Ces théories-remèdes m'ont néanmoins semblé quelque peu fermés. Il y est question de sortir, voir du monde, s'éloigner des personnes toxiques. Mais tous ces concepts ne sont pas toujours envisageables. Le retrait au monde cause de dépression peut amener à un tel isolement, que des amis on n'en a plus. Les responsabilités sont elles, toujours bien accrochées, les distancer n'est pas toujours possible.

Pour revenir sur l'insistance de l'auteur à nous conseiller de consulter, je reste donc assez perplexe.
J'ignore si en France le constat est le même qu'en Belgique : pour trouver un bon psychiatre, il faut s'armer de temps et de patience. Et quant à dénicher un spécialiste valable qui ne se contente pas d'une prescription d'antidépresseurs, il faut s'armer d'une patience incomensurable qu'une personne en dépression n'a pas. Les agendas de ces bons psychiatres sont surchargés. L'auteur cite ceci dans sa conclusion « premier rendez vous avec un médecin psychiatre... ce n'est pas le bon pour moi. Il me ressent plutôt bipolaire et me file des médocs qui m'enfonce encore plus... Je suis un zombie... ». La difficulté de trouver un bon spécialiste est bien réelle.
L'auteur juge utile une administration d'antidépresseurs, mais souvent ceux-ci nous rendent plus morts qu'avant.
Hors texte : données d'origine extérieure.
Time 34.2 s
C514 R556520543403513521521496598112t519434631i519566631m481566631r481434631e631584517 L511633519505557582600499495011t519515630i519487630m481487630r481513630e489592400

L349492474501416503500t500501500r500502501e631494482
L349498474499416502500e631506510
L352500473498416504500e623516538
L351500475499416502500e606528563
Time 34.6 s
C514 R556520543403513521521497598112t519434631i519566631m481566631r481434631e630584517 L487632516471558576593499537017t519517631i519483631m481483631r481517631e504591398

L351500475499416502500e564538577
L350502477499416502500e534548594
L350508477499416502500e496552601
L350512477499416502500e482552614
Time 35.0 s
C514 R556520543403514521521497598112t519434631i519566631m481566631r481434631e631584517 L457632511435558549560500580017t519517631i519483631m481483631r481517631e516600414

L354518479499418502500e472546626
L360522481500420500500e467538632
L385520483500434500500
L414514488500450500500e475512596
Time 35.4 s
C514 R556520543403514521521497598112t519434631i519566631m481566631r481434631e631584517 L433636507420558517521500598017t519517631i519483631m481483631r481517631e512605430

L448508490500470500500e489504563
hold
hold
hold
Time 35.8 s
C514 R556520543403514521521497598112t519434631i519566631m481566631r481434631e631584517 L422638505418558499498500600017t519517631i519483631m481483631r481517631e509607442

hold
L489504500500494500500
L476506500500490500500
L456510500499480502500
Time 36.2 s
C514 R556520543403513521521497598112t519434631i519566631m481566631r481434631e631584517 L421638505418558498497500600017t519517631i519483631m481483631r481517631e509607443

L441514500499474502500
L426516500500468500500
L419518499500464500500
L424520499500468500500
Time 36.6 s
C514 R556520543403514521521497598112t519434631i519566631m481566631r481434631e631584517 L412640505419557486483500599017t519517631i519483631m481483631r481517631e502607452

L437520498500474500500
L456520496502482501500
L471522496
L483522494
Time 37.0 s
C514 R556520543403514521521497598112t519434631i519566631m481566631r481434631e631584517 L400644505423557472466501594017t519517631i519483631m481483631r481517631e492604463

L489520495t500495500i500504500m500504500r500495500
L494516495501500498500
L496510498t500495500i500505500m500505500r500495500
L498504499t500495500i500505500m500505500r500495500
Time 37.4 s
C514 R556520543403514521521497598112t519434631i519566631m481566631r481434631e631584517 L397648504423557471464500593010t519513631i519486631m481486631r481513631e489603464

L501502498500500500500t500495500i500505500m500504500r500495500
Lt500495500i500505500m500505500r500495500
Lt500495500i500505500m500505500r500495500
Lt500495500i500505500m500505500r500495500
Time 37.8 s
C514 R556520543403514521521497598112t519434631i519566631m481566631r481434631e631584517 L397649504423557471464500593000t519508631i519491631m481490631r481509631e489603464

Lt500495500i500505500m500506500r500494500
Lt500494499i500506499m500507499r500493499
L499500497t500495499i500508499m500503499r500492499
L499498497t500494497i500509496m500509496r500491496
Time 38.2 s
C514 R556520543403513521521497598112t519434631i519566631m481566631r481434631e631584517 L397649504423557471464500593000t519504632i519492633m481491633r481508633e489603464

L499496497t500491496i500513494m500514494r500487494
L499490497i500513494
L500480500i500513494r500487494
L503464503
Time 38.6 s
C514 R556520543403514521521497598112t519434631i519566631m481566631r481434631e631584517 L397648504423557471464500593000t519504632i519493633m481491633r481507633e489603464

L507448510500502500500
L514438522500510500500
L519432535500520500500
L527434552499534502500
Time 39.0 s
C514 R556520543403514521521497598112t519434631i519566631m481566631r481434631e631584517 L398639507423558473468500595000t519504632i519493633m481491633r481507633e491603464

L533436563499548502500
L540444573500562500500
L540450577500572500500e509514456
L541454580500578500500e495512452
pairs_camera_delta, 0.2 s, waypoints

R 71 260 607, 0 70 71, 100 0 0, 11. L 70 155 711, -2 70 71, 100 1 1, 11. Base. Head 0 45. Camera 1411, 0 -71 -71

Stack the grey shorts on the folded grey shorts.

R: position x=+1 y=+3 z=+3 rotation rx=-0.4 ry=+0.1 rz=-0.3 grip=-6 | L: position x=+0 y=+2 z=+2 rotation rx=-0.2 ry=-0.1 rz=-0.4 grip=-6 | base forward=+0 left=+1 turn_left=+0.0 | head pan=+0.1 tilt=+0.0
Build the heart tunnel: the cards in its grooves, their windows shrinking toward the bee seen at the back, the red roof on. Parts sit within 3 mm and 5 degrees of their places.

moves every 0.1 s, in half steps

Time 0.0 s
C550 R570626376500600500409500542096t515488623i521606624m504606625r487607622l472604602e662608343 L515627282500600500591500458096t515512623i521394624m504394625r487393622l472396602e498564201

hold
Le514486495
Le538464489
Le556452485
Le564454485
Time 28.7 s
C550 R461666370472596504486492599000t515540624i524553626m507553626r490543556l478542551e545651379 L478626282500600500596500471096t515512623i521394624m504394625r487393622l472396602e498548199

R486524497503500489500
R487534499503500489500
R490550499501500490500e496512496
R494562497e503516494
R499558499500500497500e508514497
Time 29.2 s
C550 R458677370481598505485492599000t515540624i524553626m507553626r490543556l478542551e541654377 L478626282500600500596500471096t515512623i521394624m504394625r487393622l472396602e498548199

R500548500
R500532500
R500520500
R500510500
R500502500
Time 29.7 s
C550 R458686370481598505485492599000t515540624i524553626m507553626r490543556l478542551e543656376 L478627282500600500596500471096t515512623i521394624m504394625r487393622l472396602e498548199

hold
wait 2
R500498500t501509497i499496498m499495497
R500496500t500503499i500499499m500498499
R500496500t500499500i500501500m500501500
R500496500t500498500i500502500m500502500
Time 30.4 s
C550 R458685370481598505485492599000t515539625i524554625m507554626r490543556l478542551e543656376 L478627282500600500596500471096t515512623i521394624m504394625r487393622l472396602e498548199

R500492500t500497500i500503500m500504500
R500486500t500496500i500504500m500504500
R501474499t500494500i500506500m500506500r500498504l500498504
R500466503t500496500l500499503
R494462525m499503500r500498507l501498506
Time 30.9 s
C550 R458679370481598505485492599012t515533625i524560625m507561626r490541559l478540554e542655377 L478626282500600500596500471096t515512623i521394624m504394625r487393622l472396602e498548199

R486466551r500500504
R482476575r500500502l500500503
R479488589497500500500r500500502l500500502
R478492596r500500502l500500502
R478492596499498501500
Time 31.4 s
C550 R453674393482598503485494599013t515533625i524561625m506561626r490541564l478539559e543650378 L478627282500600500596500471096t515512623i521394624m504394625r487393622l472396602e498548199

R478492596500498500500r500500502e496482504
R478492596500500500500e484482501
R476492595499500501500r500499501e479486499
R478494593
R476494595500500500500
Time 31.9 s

Il se cite en zombie par leur faute... D'où une certaine incompréhension là-dessus.

Pour conclure, ce manuel de survie d'un dépressif est intéressant comme guide spirituel, simple et digeste, pour palier à certains petits démons intérieurs, pour encourager certains premiers pas, mais selon moi, peu adapté pour une personne atteinte de dépression qui ne pourra être réceptive à autant de théories un peu trop farfelues lorsque la souffrance mentale est à ce point insupportable.
Les recommandations répétées de l'auteur vers la consultation m'ont aussi dérangé.
Je conseille donc cet ouvrage comme petit guide spirituel, mais pas comme outil littéraire ou intellectuel à entrevoir une guérison. Peut-être que cet avis trouve son influence dans un ouvrage autobiographique lu récemment et davantage porteur d'idées et d'espoir. Mais l'intention de l'auteur était ailleurs.